Cuando en cualquier obra de ficción —película, novela, obra de teatro— el mundo posible creado posee menos vida que la vida que posee la idea que lo atraviesa, es una obra condenada a la pequeñez, pues, por encima de la coherencia, la cohesión —es decir, la mera vida, la apariencia de vida— debe ser exultante, auténtica, arrolladora, verosímil. En las películas de McDonagh tan solo es suficiente, y eso no sirve, pues se está hablando de la existencia de un mundo, y un mundo es o no es, no admite gradaciones. La apariencia de vida en las películas del británico es una apariencia teatral, lo cual en el cine queda forzado, acartonado, ridículo. Puede salirse de las películas de McDonagh como de un tiempo muerto de balonmano: alguien va a ir al punto A y va a hacer Z para que B piense que ha hecho Y, de modo que A conseguirá que B piense en Y sin que Y haya sucedido, de modo que A conseguirá X. Posiciones, movimientos, argumento, argumento, idea, idea, idea. ¿Y el mundo que rodea todo eso, acaso es solo una pizarra de 35×25?

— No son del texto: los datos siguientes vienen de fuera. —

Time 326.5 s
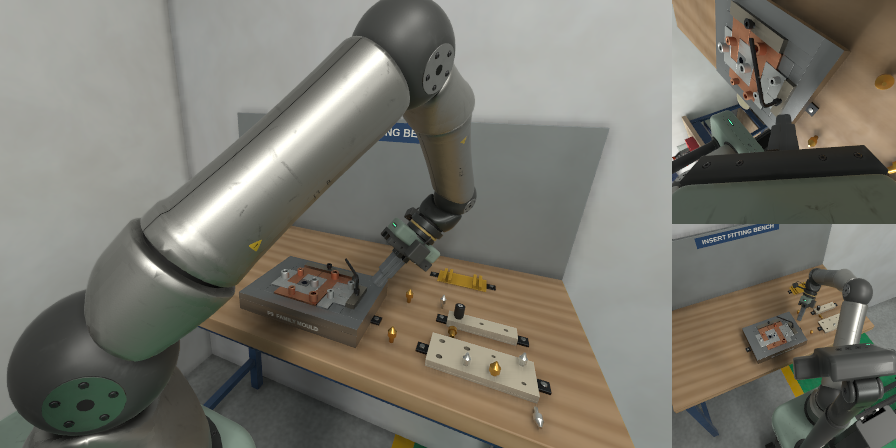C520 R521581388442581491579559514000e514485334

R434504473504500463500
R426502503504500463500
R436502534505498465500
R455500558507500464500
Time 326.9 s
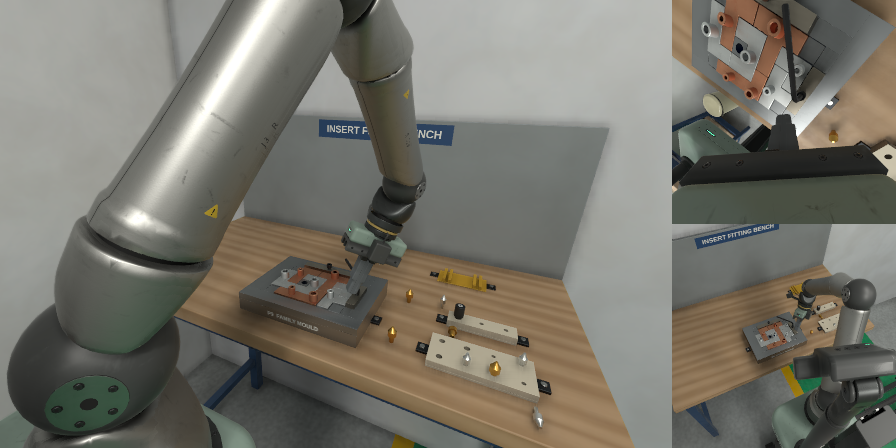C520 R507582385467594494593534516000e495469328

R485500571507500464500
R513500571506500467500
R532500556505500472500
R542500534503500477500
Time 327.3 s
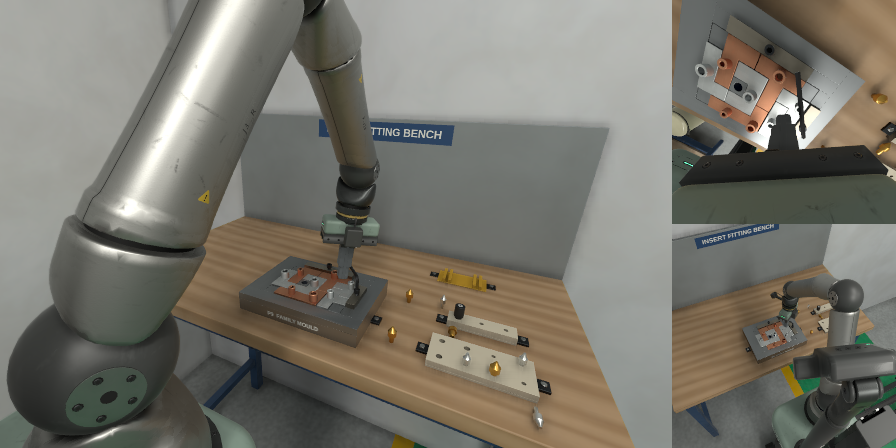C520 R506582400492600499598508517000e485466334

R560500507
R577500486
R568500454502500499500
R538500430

En una remota isla ante la costa oeste de Irlanda, donde las vidas se reducen a contactos personales escasos y repetitivos un día tras otro, quizá durante toda la vida, un hombre —Colm, por Brendan Gleeson— parece hacer lo menos apropiado en un contexto así: da de lado repentinamente a u amigo más íntimo —Pádraic, por Colin Farrell— con una excusa un tanto pedestre y egoísta. Dicho giro, en un seno social limitado, desencadena una serie de consecuencias morales y emocionales mal medidas por parte de ambos amigos. En la base de este conflicto —A ya no quiere a B y dice que va a hacer Y pero B no cree posible que Y suceda, pero Y sucede, de modo que A decide hacer Z, etc., etc.—, el mundo ficcional que lo sostiene y vehicula parece solo una excusa o pastiche de fondo para ese encadenamiento de A, B, Y, Z, X. Sin entrar en detalles ni develamientos, estas son algunas carencias: en realidad, la poca profundidad psicológica de los protagonistas, un tanto esquematizada; el paupérrimo desarrollo de Siobhán, hermana de Pádric; el paupérrimo desarrollo de la anciana banshee; el paupérrimo desarrollo de la imbricación telúrica entre el drama de ambos amigos y la remota, húmeda y grisácea Inisherin.
Sí, le cuesta a McDonagh dar cuerpo y espacio a sus tramas. Cuando consiga hacerlo, surgirá de sus manos una gran película. De momento, se trata de pequeños destellos más o menos entretenidos, más o menos exigentes, más o menos ambientados. Esperemos que la próxima vez abandone definitivamente la simpleza para alcanzar la sencillez, que no son la misma cosa: la primera es fatalmente capaz del olvido, mientras que la segunda es excelsamente capaz de la síntesis, de la armonía. Está en camino de hacerlo: desde el cortometraje Six Shooter (2004), su trabajo progresa poco a poco en esta dirección, y Tres anuncios a las afueras de Ebbing, Misuri (2017) y Almas en pena de Inisherin elevan ya en algo la apuesta del director por la creación de mundos ficcionales más vivos, más autónomos, más profundos, aunque peque aún de demasiadas elipsis psicológicas y ambientales. El punto de madurez llegará; llegará el equilibrio. Hará pronto gran cine McDonagh.